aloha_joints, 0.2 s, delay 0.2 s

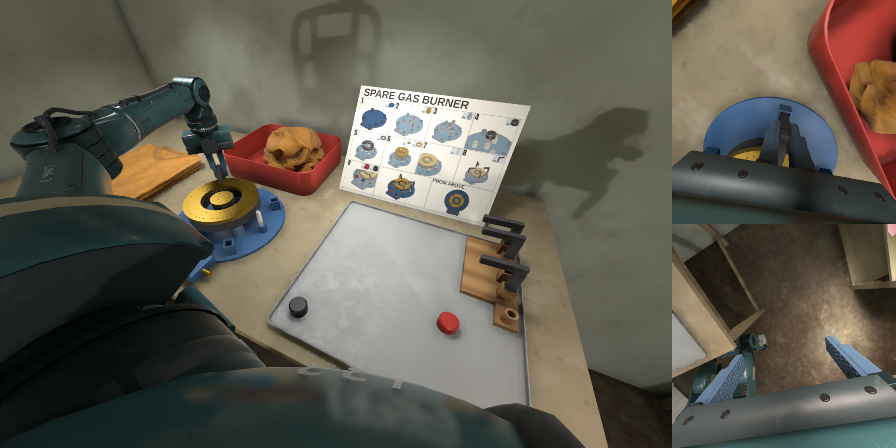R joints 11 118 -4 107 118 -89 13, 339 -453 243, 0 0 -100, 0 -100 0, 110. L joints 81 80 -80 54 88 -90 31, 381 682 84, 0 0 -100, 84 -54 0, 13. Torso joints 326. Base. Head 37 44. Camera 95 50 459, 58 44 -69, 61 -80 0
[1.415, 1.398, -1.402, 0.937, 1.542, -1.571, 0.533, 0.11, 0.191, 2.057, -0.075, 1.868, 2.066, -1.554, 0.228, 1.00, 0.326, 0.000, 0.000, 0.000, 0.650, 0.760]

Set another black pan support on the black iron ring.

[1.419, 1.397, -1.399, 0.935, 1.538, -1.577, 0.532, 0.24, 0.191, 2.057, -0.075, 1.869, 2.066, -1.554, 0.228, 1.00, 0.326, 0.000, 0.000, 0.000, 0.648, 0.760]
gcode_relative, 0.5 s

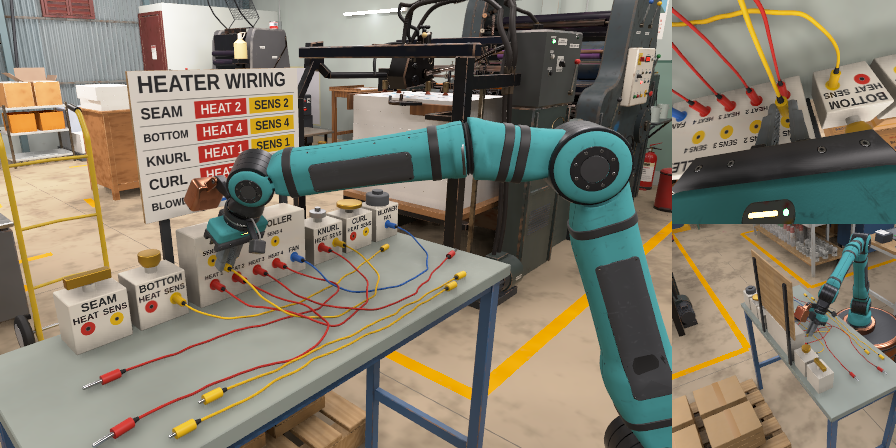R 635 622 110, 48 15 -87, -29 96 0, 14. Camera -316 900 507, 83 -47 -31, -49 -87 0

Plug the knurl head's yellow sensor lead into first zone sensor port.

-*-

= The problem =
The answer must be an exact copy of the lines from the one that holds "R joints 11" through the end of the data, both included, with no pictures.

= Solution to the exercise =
R joints 11 118 -4 107 118 -89 13, 339 -453 243, 0 0 -100, 0 -100 0, 110. L joints 81 80 -80 54 88 -90 31, 381 682 84, 0 0 -100, 84 -54 0, 13. Torso joints 326. Base. Head 37 44. Camera 95 50 459, 58 44 -69, 61 -80 0
[1.415, 1.398, -1.402, 0.937, 1.542, -1.571, 0.533, 0.11, 0.191, 2.057, -0.075, 1.868, 2.066, -1.554, 0.228, 1.00, 0.326, 0.000, 0.000, 0.000, 0.650, 0.760]

Set another black pan support on the black iron ring.

[1.419, 1.397, -1.399, 0.935, 1.538, -1.577, 0.532, 0.24, 0.191, 2.057, -0.075, 1.869, 2.066, -1.554, 0.228, 1.00, 0.326, 0.000, 0.000, 0.000, 0.648, 0.760]
gcode_relative, 0.5 s

R 635 622 110, 48 15 -87, -29 96 0, 14. Camera -316 900 507, 83 -47 -31, -49 -87 0

Plug the knurl head's yellow sensor lead into first zone sensor port.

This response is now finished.